Jacob's ladder

A video of this demonstration is available at this link.

This is a favorite in horror movies or films involving “mad scientists” and the like. The two wires are 30 inches long, and they are bent so that the gap at the bottom is just under one centimeter (~7 mm) and the distance at the top is about 7 centimeters. The wires are connected to the output of a luminous tube transformer, whose secondary provides 15,000 volts. (This is an effective value, the rms (root-mean-square), so the peak voltage is about 21,000 volts.) When you plug the apparatus in and turn it on, an arc forms at the bottom, then rises along the wires until it reaches the top. When this happens, the arc ceases, and a new one forms at the bottom, beginning the process again. The arc makes a nice sizzling sound as it rises, and a snap as it goes out at the top.

What is happening?

Breakdown voltage, that is, the minimum potential difference between two electrodes at which the air between them becomes conductive, depends on air pressure, humidity, the distance between the electrodes and the shape of the electrodes. For the wire electrodes in this apparatus, the 21,000-volt peak voltage of the transformer secondary is enough to cause breakdown at the sharp bends near the bottom of the electrodes, where they are closest together. Because of background radioactivity and occasional cosmic rays, there are normally some electrons and positive ions in the air, which are accelerated if they are in the electric field between two electrodes. If an electron thus accelerated can attain enough energy within its mean free path, it ionizes the next air molecule with which it collides. The electron the air molecule loses is similarly accelerated, and it ionizes yet another molecule. The (positively charged) ions thus formed are accelerated in the opposite direction to the electrons and collisionally excite, and undergo charge exchange with, other air molecules. A conductive path thus forms between the two electrodes, and an arc jumps the gap between them. In this arc are excited neutral molecules, ions and electrons. In relaxing to lower-energy states, the excited molecules emit light, which we see as a glow or spark between the two electrodes. Once an arc forms, the voltage necessary to sustain it is considerably less than the breakdown voltage. For each half cycle of the transformer output, the time for which the potential difference between the electrodes is below this voltage is short enough that the arc does not go out, but is sustained.

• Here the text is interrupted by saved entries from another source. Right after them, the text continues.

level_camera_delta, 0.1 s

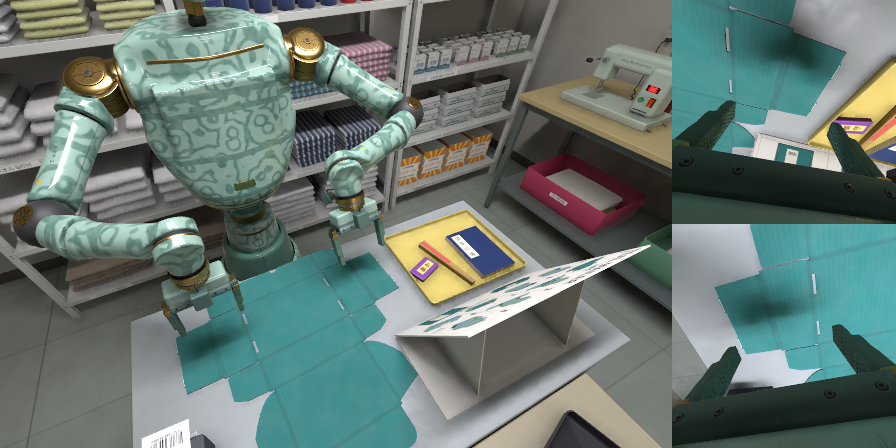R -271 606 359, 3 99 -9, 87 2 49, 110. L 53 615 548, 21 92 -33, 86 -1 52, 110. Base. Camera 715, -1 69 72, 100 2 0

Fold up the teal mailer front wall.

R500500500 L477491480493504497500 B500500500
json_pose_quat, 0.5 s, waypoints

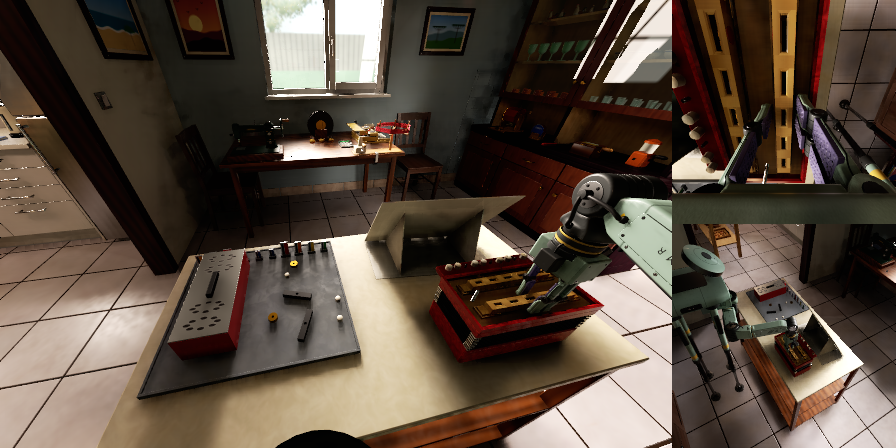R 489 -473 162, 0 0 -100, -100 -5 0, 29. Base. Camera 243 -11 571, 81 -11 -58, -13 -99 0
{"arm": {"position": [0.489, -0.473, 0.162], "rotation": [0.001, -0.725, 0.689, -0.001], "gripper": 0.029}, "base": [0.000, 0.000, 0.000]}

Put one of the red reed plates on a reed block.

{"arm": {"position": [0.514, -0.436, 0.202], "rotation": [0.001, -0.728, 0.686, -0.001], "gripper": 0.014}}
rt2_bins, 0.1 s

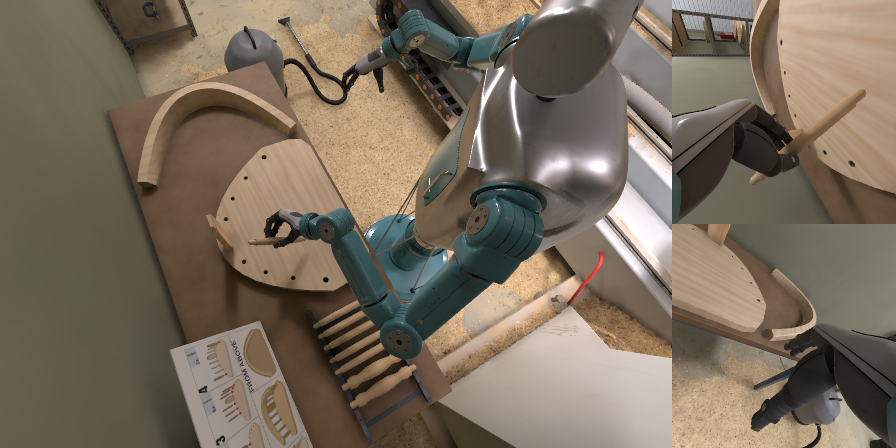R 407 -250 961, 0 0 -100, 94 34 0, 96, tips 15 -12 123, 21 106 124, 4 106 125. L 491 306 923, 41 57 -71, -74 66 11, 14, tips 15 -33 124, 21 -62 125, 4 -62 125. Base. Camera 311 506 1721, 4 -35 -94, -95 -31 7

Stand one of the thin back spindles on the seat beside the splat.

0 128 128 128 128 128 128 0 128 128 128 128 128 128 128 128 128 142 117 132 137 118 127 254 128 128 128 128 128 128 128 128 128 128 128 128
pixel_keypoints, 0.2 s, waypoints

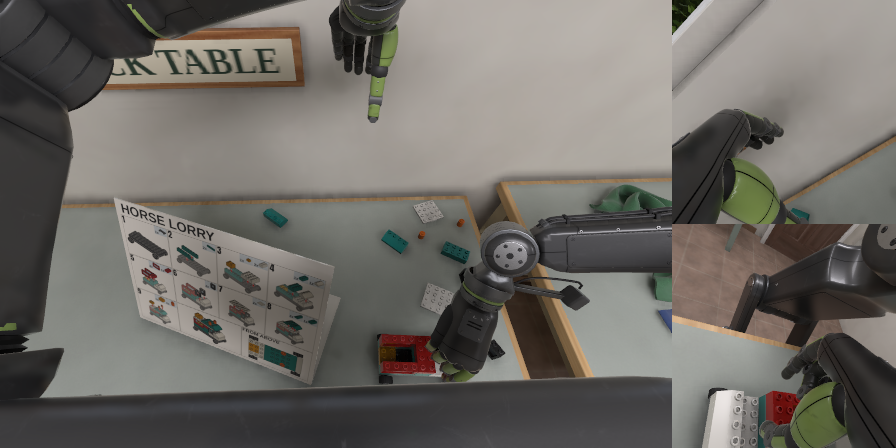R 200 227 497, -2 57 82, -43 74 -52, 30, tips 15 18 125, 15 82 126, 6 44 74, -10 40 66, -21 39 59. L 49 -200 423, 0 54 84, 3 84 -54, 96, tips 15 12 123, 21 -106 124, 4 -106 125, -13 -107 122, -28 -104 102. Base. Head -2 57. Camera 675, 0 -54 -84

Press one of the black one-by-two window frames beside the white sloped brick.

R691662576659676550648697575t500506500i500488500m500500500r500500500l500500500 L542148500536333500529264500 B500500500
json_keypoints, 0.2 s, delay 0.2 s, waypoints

Because of the increased number and energy of the collisions in the arc, relative to those in the surrounding air, the air within the arc heats up. As it does so, it expands and becomes less dense than the surrounding air. The buoyant force on it thus exceeds that of gravity, and the arc rises. The wires get farther and farther apart as they near the top of the apparatus, but the voltage necessary to sustain the arc as it travels up the wires is less than the initial breakdown voltage, and the arc continues until it reaches the ends of the wires. At this point, it rises until the gap is too wide for the arc to be sustained, and it goes out. When this happens, another arc forms at the sharp bends near the bottom of the electrodes, and the process begins again. (Sometimes, the air does not heat evenly, and one end of the arc rises faster than the other. The path of the arc thus becomes sufficiently long that the transformer voltage cannot sustain it, and it goes out before it reaches the top of the electrrodes. Another subtlety is that because of the current-voltage characteristics of the arc, and because the transformer provides some current, once breakdown occurs, the voltage across the electrodes drops. When the arc goes out, the voltage rises again to its original value. This is why a new arc does not form at the bottom until the previous arc has gone out.)